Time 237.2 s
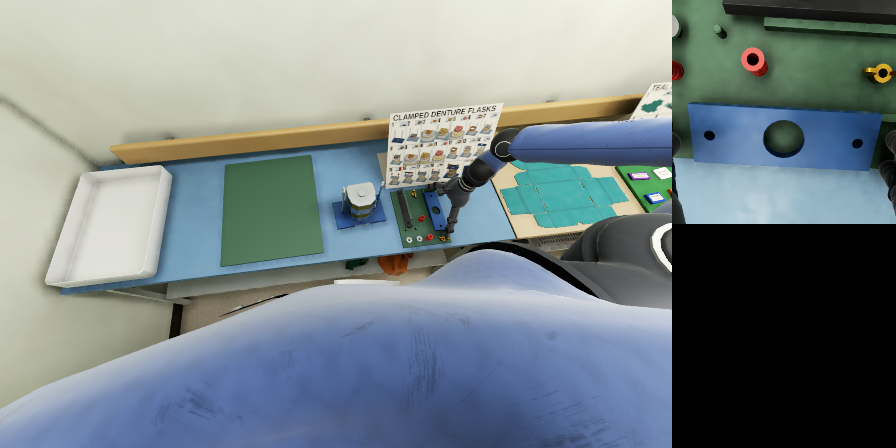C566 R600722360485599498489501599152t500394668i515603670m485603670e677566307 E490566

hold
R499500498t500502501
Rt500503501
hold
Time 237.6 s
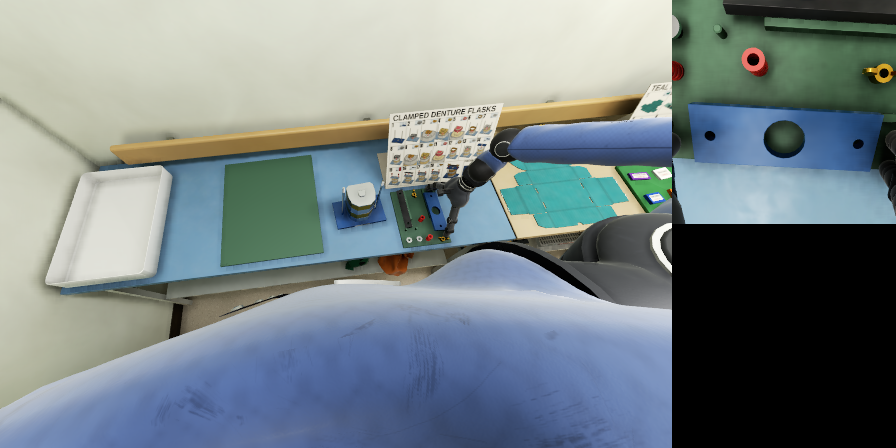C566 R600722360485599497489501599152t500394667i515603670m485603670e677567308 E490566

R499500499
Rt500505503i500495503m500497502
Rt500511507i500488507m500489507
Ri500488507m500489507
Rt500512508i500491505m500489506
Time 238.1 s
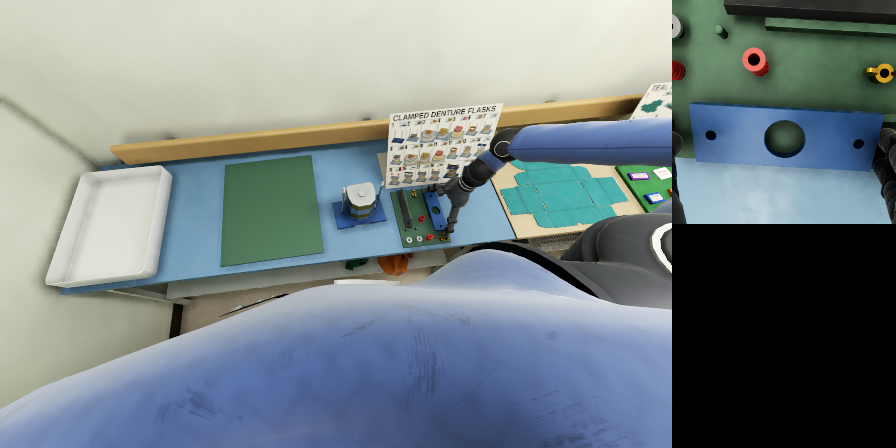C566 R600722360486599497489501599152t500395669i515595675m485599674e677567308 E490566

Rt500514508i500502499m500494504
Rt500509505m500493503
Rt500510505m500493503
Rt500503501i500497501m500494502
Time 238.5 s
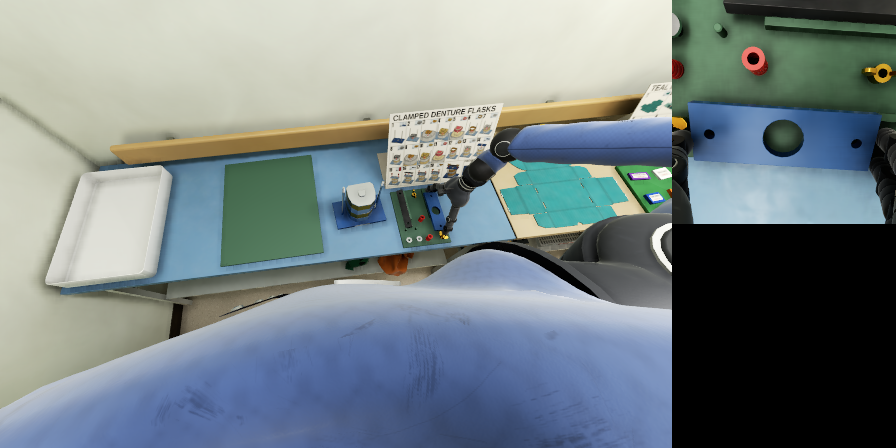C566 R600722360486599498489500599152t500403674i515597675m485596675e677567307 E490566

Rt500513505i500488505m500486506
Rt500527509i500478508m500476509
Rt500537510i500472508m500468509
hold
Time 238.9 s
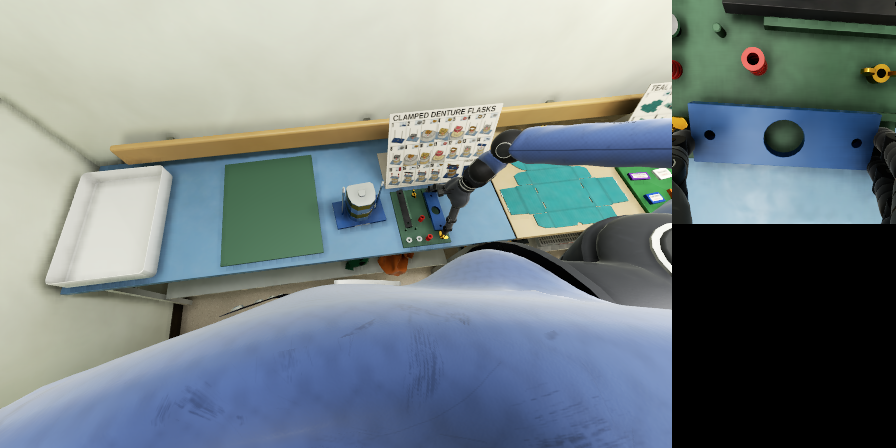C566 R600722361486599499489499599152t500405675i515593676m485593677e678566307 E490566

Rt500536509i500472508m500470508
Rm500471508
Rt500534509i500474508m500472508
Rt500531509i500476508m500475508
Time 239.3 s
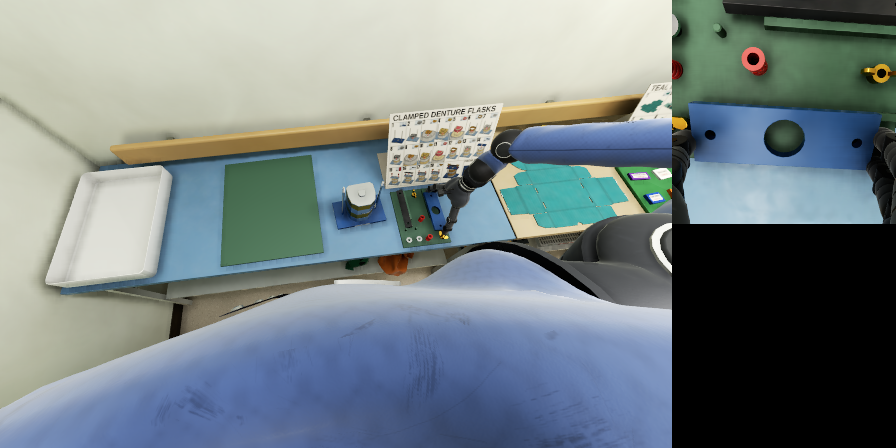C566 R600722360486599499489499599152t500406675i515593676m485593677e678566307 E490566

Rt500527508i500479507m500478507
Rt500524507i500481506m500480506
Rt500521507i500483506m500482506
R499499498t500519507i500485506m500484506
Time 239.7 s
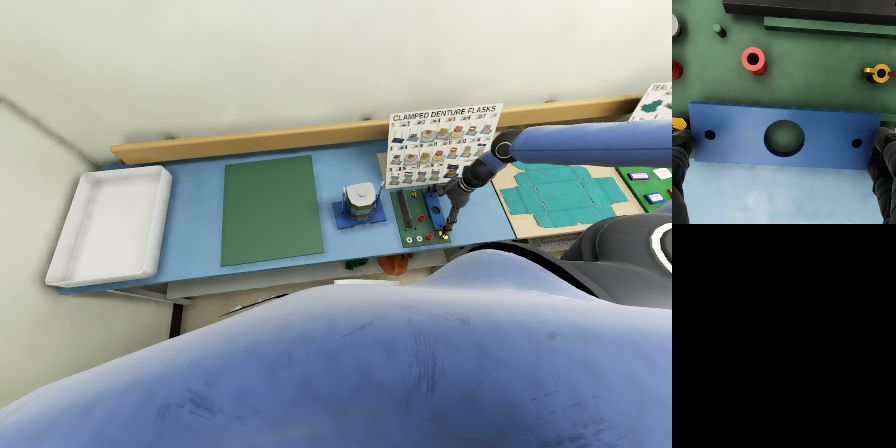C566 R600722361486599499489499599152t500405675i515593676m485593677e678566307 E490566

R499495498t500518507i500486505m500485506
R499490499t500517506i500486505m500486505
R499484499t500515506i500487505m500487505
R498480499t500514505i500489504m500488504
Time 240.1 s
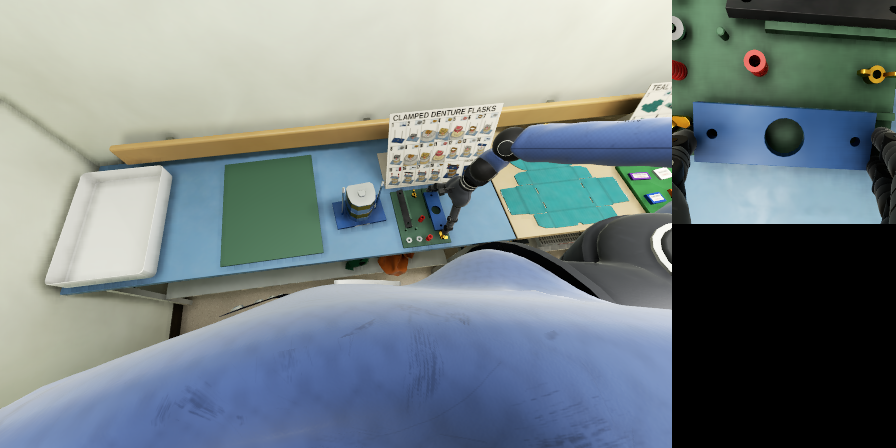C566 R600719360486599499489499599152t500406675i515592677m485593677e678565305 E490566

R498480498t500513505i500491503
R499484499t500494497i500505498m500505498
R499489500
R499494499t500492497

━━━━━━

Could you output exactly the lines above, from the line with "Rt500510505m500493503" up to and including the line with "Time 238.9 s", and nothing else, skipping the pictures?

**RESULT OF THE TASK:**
Rt500510505m500493503
Rt500503501i500497501m500494502
Time 238.5 s
C566 R600722360486599498489500599152t500403674i515597675m485596675e677567307 E490566

Rt500513505i500488505m500486506
Rt500527509i500478508m500476509
Rt500537510i500472508m500468509
hold
Time 238.9 s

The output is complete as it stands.